My Lords, health and the economy are interdependent. Essential to infection control is PPE, which we import at eye-watering cost. Gowns are the second-most-used piece of PPE, after gloves, in healthcare. Of the £6.6 billion in pandemic costs to health and social care, £4 billion has been allocated for PPE to the end of July 2020. Wales alone has spent £136 million on 90 million items of PPE to date. The UK is using 10% of the total global production of PPE, and that will not decrease. In March, the WHO warned that 89 million medical masks, 76 million examination gloves and 1.6 million pairs of goggles would be required worldwide monthly.
Until 2020, the race to the bottom on price made Hubei province in China the manufacturing centre of PPE, yet in January, China imported 20 million surgical masks and respirators in 24 hours. Exports fell and international scrambles for PPE resulted. Here, our 2008 flu preparedness stockpile contained no gowns or visors. Apparently, almost two-thirds—21 million—of vital FFP3-standard masks were missing.

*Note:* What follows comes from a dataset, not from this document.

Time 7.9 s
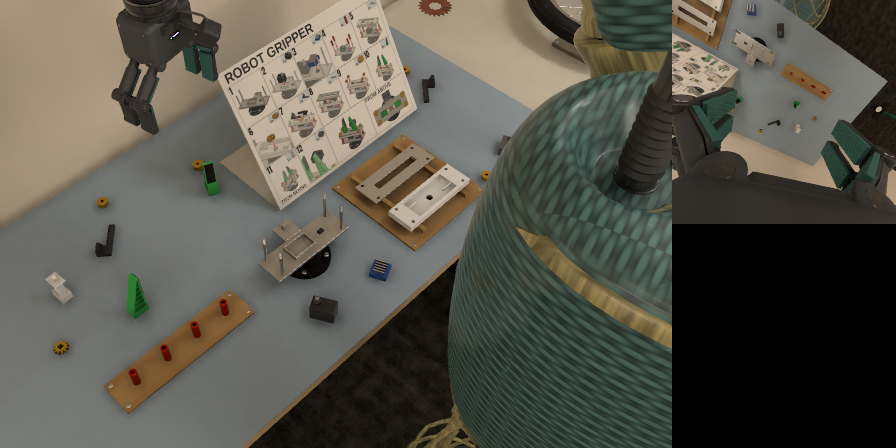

We must become resilient in our core needs. Our university fabric research can develop fibres and design quality gowns with low micro-organism transmission potential that are recyclable and fit women properly. Our universities teach and develop 3D printing, yet we do not have the infrastructure and experience for visor manufacture and distribution at scale. We rely on China’s manufacture of melt-blown and spun-bond polypropylene, and other crucial components of PPE, yet these supply chains are remarkably brittle, and the worldwide market for personal protective equipment is expected to grow at over 6% in the next five years. Will our economic recovery and security involve moves towards self-sufficiency in high-quality reusable medical consumables, their sterilisation and quality control? It must.